XML保存字符串——如果您确定在XML中的什么地方保存了什么,您可以将其解析为正确的类型——就像Tony Casale为ints编写的那样。

Or if you can have any objects in some places, you'd have to add attribute which specifies to your xml reading code, to what type this node should be changed after reading.

或者,如果在某些地方可以有任何对象,则必须向xml读取代码中指定的属性添加属性,以便在读取后更改该节点的类型。

like this:

是这样的:

<option>
     <name>some name</name>
     <value type="int">123</value>
</option>
<option>
     <name>some other name</name>
     <value type="string">abcdefg</value>
</option>

Then in your code you will have to check which type to convert each string from value tag.
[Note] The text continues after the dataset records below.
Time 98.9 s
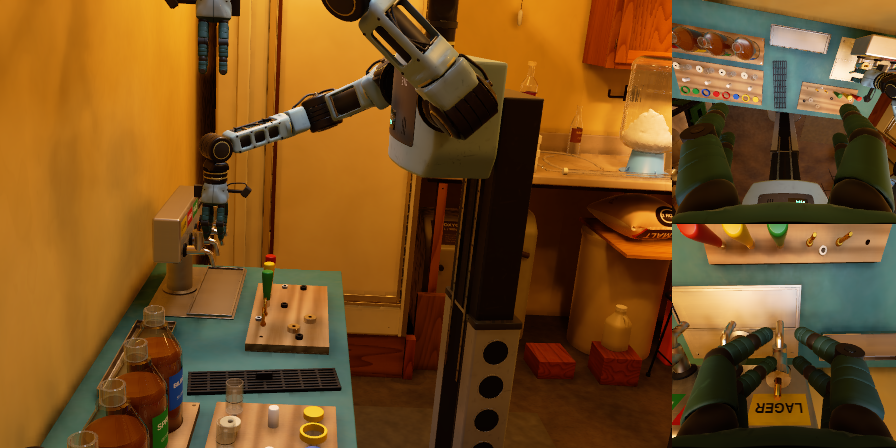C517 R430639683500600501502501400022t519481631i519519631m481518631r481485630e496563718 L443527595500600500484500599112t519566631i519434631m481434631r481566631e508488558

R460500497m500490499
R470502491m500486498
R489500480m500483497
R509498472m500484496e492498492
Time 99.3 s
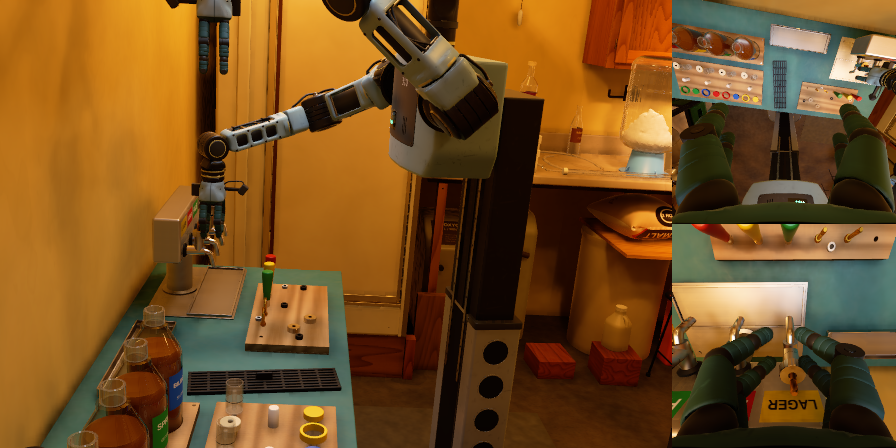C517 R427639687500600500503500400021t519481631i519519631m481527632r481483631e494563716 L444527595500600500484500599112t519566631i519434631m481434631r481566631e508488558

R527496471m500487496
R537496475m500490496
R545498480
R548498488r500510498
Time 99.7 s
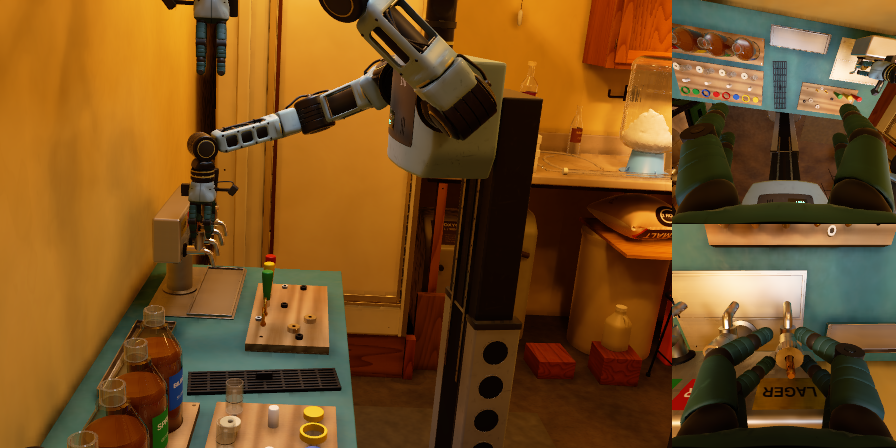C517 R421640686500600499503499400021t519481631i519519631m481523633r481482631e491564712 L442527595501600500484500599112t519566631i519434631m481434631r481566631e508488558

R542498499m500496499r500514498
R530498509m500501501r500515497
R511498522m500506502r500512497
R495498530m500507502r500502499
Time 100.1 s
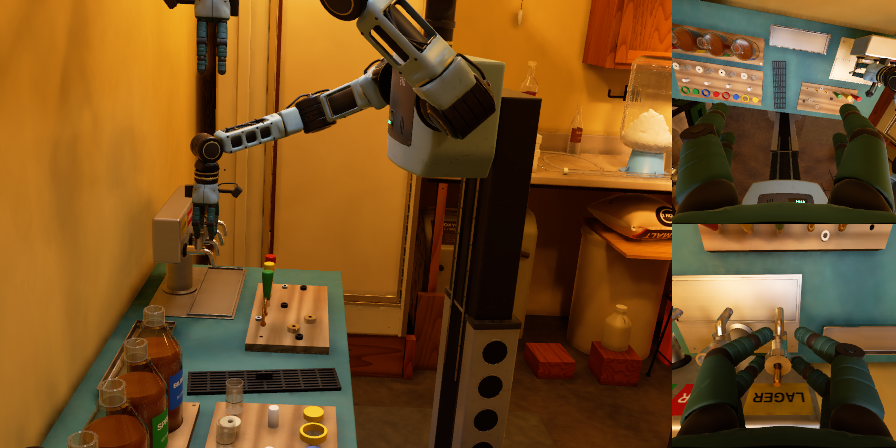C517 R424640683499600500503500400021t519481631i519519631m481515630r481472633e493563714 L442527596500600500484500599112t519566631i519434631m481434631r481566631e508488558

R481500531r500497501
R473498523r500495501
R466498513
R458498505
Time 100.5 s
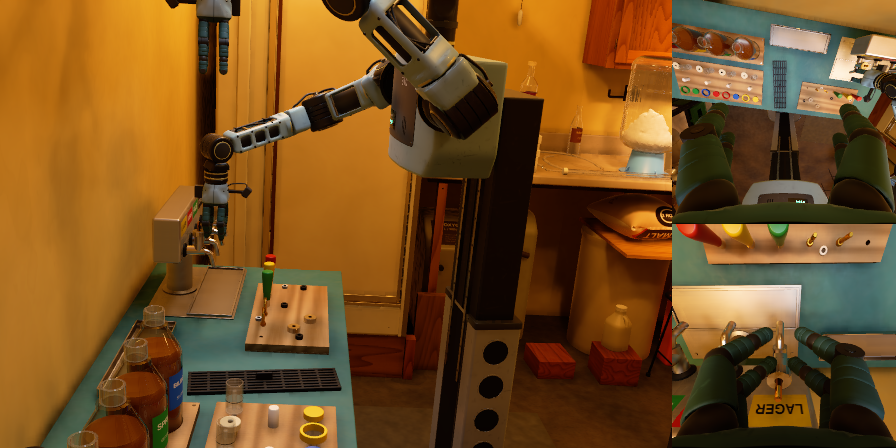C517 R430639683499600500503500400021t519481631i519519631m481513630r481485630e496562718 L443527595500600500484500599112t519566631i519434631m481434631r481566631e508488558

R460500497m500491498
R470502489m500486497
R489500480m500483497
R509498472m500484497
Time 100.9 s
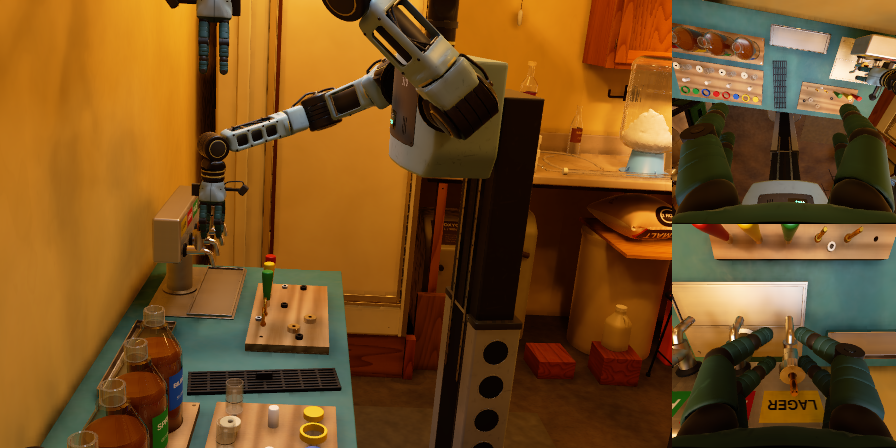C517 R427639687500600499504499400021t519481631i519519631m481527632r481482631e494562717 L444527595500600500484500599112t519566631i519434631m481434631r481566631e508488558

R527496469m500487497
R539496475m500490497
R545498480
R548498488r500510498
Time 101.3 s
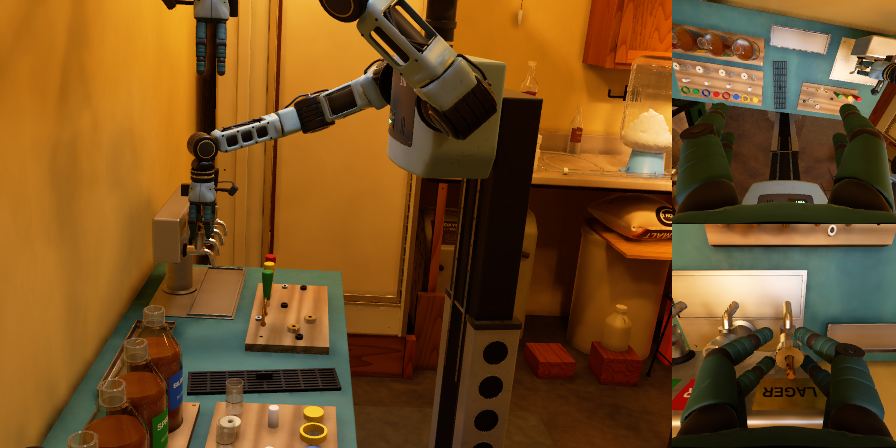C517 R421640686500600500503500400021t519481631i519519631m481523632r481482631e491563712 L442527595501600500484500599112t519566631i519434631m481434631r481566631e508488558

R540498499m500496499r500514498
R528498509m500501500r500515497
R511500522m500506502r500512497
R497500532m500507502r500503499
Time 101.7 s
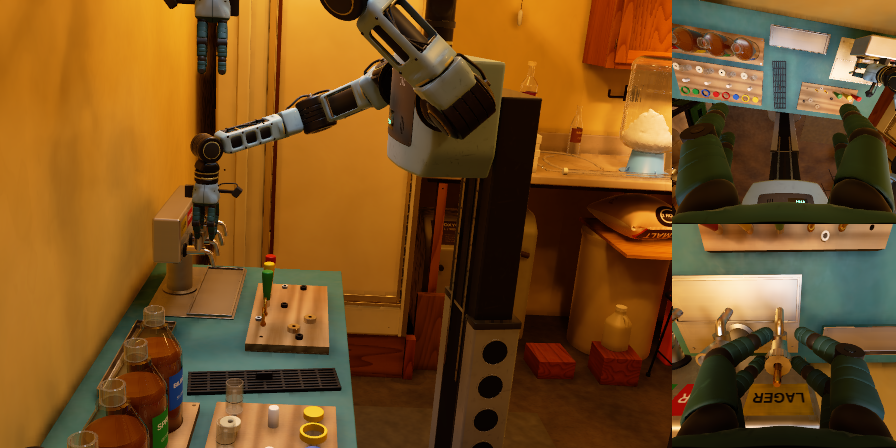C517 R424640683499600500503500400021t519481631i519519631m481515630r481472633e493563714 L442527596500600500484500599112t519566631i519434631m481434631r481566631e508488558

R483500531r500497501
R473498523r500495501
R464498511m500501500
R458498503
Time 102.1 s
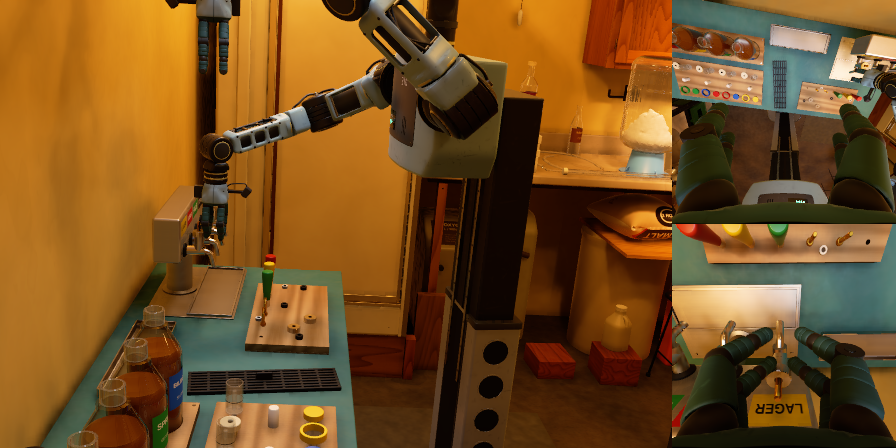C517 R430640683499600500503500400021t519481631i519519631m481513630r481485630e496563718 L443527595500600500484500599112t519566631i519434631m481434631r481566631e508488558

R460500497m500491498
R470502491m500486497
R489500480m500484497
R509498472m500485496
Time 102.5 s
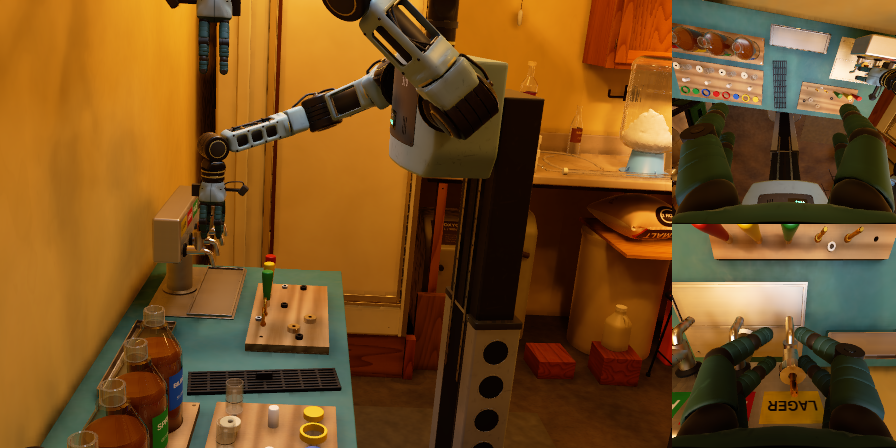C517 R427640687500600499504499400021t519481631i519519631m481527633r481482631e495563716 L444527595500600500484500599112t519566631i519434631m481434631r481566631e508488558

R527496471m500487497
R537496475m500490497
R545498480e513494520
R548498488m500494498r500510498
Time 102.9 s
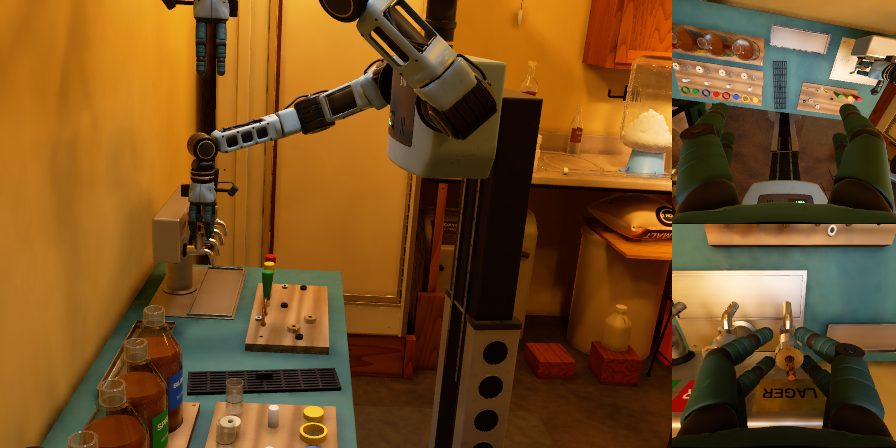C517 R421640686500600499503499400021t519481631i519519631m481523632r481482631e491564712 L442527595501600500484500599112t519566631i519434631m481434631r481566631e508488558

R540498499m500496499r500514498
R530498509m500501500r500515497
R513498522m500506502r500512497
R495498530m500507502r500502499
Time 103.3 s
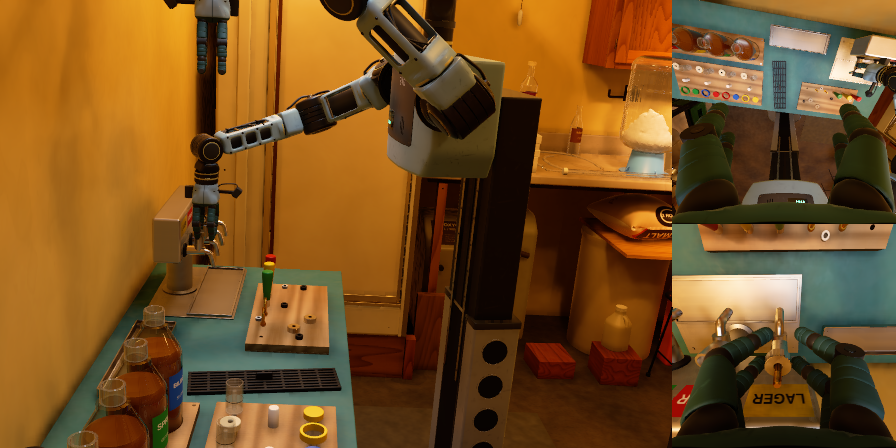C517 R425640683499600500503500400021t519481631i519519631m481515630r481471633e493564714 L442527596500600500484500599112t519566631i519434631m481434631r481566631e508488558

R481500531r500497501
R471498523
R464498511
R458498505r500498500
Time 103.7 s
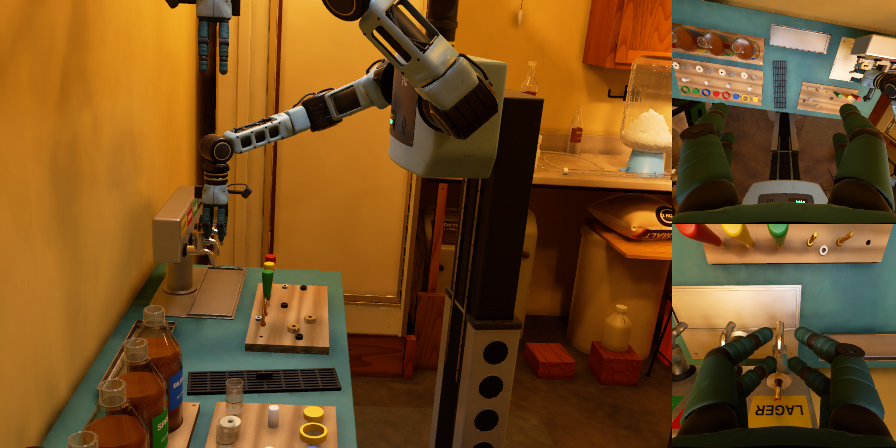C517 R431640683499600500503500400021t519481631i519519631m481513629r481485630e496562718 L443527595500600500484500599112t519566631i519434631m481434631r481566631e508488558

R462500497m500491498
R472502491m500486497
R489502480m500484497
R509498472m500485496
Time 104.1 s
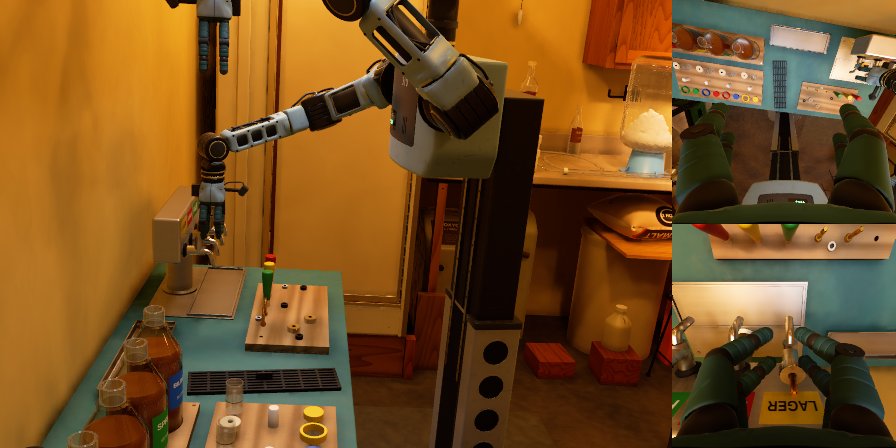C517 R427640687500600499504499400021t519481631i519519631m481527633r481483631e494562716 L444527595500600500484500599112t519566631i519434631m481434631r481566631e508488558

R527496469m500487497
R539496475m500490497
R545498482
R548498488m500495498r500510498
然后,在您的代码中,您将必须检查要从值标记中转换每个字符串的类型。

#2


3  

Yes those are different. You need to do:

是的,那些是不同的。你需要做的:

int intValue = int.Parse("88");

int intValue = int.Parse(“88”);

If you don't know what the source type is, you can also do:

如果你不知道源类型是什么,你也可以:

int intValue = Convert.ToInt32(someObject);

int intValue = Convert.ToInt32(someObject);

Which will convert anything to an int, if it can.

如果可以的话,它可以将任何东西转换成int类型。

#3


2  

XElement has an operator overload for explicit int cast, so you probably should be doing that

XElement有一个用于显式int cast的操作符重载,因此您可能应该这么做

XDocument doc = XDocument.Load ( file );
XElement xe = doc.Element ( "EffectFile" );

xe.Elements ( "Options" ).Any ( )
    ? xe.Elements ( "Options" ).Select (
        o => o.Elements ( "Option" ).Select (
            n => ( int) n).First ( ) )
    : null ) )

#4


2  

XML is text... it is normally returns values of nodes as text. As jbtule said you can use explicit casts (see http://msdn.microsoft.com/en-us/library/bb348319.aspx) for details.

XML文本…它通常以文本形式返回节点的值。正如jbtule所说,您可以使用显式类型转换(参见http://msdn.microsoft.com/en-us/library/bb348319.aspx)获取详细信息。

You may also consider using XML serialization instead of reading raw XML.

您还可以考虑使用XML序列化而不是读取原始XML。